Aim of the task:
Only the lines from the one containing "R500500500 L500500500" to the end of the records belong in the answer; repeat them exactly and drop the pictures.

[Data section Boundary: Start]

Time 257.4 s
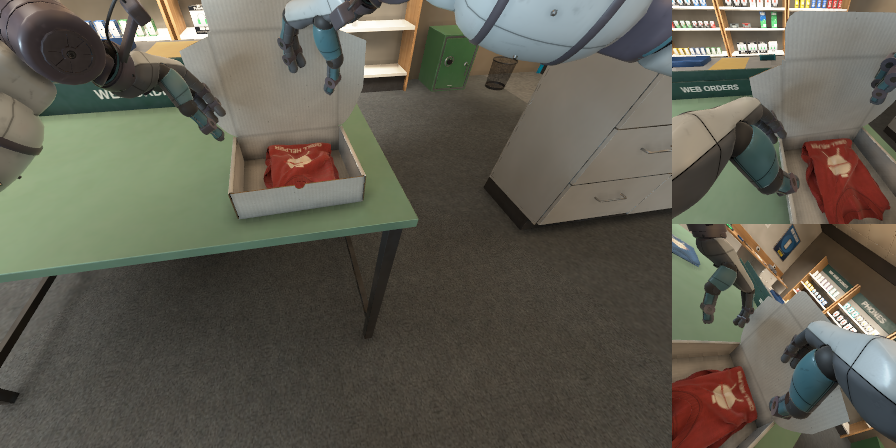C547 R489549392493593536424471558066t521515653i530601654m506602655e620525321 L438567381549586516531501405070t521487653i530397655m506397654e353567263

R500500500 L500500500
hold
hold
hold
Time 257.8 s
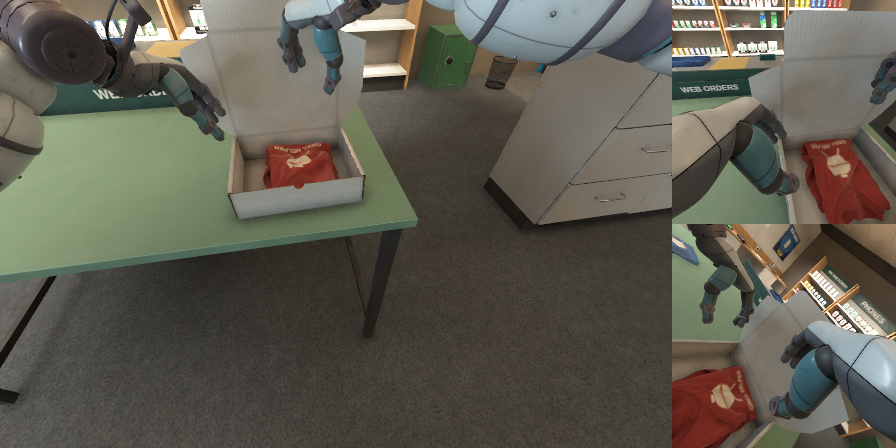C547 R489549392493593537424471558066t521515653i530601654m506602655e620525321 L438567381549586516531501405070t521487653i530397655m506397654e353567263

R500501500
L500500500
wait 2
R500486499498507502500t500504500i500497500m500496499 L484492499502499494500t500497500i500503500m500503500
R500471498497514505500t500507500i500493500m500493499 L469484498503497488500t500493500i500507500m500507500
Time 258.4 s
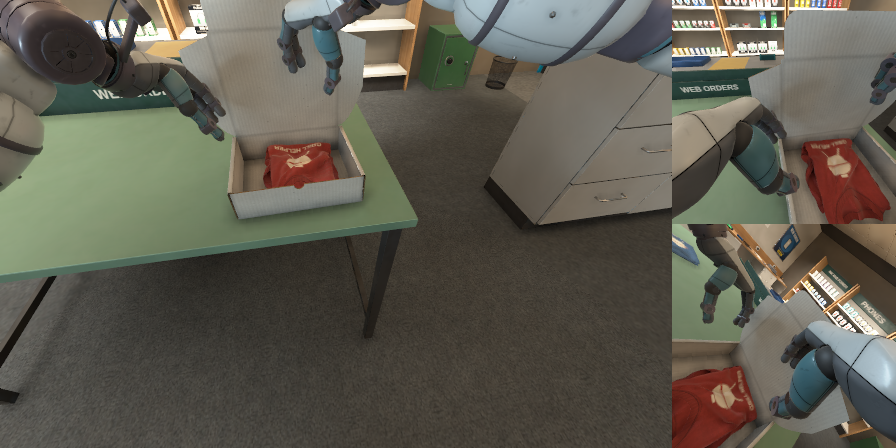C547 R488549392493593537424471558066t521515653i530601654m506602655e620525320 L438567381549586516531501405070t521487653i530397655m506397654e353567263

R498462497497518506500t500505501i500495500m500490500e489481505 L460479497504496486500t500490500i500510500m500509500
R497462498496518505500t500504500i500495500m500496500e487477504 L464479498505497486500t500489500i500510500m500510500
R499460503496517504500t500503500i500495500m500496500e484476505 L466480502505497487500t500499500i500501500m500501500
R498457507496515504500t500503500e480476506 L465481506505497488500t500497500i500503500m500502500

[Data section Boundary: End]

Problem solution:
R500500500 L500500500
hold
hold
hold
Time 257.8 s
C547 R489549392493593537424471558066t521515653i530601654m506602655e620525321 L438567381549586516531501405070t521487653i530397655m506397654e353567263

R500501500
L500500500
wait 2
R500486499498507502500t500504500i500497500m500496499 L484492499502499494500t500497500i500503500m500503500
R500471498497514505500t500507500i500493500m500493499 L469484498503497488500t500493500i500507500m500507500
Time 258.4 s
C547 R488549392493593537424471558066t521515653i530601654m506602655e620525320 L438567381549586516531501405070t521487653i530397655m506397654e353567263

R498462497497518506500t500505501i500495500m500490500e489481505 L460479497504496486500t500490500i500510500m500509500
R497462498496518505500t500504500i500495500m500496500e487477504 L464479498505497486500t500489500i500510500m500510500
R499460503496517504500t500503500i500495500m500496500e484476505 L466480502505497487500t500499500i500501500m500501500
R498457507496515504500t500503500e480476506 L465481506505497488500t500497500i500503500m500502500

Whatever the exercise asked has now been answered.